The issue I have is an architect solely deciding who to put on their team based on fees. I even had a architect recently tell me "just to let you know, we already have a number from another structural engineer and his was pretty low". In this specific case, I intentionally made our fee high knowing he wasn't going to pick up. We didn't really like working for him in the past anyway and I'm not playing stupid games. But now it seems even some of our more 'reputable' client architects are trying this and it just isn't setting well.

PE, SE
Eastern United States

"If a builder builds a house for someone, and does not construct it properly, and the house which he built falls in and kills its owner, then that builder shall be put to death!"
~Code of Hammurabi

RE: Asked to "bid" for professional services

This is a very common practice unfortunately and very upsetting.
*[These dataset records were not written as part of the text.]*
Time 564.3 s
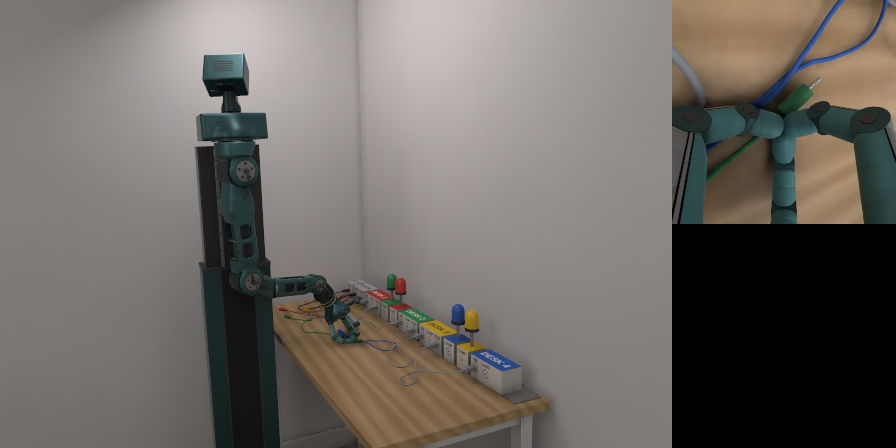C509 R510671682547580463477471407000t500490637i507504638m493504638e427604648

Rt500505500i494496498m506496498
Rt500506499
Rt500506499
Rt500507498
I have a take it or leave it approach. You can shop around if you want but the price I give you is the one I will accept. I'd like to think my rate is very reasonable and I normally estimate based on how many hours I think I'm going to need to finish. This is a prime reason why I don't work on those patio roof additions / already built patio but needs a permit projects unless I'm doing it as a favor for a preferred client.

No stress on my part and I can choose the projects that I'd work on. I know this strategy would not work on someone practicing with a big monthly overhead (i.e., payroll, rent, etc.). That is the key though, reduce your overhead as much as you can so you don't have that monthly cash flow problem then you don't have to play the game with the bottom feeders.

RE: Asked to "bid" for professional services

If you do work for money, then cost is a consideration, regardless of what your personal viewpoint might be. To assume that you should be somehow immune from cost considerations is, I think, absurd, given the fact that there are gobs postings in this website about salary, and "I didn't get the salary I wanted," "Will I get paid more for getting a PE license." Doctors go through a yearly battle to get paid more from Medicare.

Even in these examples of buildings and structures, the overall cost of the project is definitely a consideration, and while the lowest bidder might get chucked out, a lower bid is certainly more likely to win that a higher bid. Does everyone really expect the lower cost to be sucked up solely by the construction contractors and not by the "professionals?"

TTFN
FAQ731-376: Eng-Tips.com Forum Policies

Need help writing a question or understanding a reply? forum1529: Translation Assistance for Engineers

RE: Asked to "bid" for professional services

NEVER!!
I'm with Mike on this. Tell them no if you know you are in a bidding situation. Selection should be on qualifications, not price......and no, I'm not naïve. I've been doing this for over 35 years and have thus far avoiding bidding when I am the decider (which is all the time for most of the past 20 years). It really pisses me off when architects and others treat the engineering profession a sub/para professional. OK..I'm off my soapbox

RE: Asked to "bid" for professional services

I charge reasonable rates, and discount them for early payment. I do not bid, and I make it plain that I will not. I hardly even quote.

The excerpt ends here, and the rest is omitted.